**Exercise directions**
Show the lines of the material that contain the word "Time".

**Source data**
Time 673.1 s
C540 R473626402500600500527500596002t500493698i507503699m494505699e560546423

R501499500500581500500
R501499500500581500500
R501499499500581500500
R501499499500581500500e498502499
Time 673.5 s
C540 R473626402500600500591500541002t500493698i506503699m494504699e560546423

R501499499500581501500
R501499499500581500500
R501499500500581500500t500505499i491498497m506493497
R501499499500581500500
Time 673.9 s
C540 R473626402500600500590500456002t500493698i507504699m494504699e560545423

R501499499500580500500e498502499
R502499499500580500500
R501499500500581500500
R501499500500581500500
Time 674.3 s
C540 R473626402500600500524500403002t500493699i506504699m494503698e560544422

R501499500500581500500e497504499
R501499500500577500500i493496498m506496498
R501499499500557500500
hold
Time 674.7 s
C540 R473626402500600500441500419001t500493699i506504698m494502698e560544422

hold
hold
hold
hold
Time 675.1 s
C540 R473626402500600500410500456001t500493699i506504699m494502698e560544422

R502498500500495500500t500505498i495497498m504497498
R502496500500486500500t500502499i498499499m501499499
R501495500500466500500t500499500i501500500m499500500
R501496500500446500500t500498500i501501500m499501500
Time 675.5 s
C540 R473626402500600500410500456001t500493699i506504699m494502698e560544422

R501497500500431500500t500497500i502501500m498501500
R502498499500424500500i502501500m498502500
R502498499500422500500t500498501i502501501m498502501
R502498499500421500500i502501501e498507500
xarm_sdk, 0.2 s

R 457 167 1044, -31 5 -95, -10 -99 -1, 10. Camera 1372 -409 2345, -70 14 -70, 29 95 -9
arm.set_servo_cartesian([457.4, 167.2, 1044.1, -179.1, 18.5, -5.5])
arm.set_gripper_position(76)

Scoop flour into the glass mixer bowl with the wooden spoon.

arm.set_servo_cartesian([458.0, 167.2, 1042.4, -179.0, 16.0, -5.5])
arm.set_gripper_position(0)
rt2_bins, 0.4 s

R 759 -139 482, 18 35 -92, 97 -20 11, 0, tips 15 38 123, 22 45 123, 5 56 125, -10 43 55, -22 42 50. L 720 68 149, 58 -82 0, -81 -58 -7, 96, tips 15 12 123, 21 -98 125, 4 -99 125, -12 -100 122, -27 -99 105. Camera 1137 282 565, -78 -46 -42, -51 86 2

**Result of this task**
Time 673.1 s
Time 673.5 s
Time 673.9 s
Time 674.3 s
Time 674.7 s
Time 675.1 s
Time 675.5 s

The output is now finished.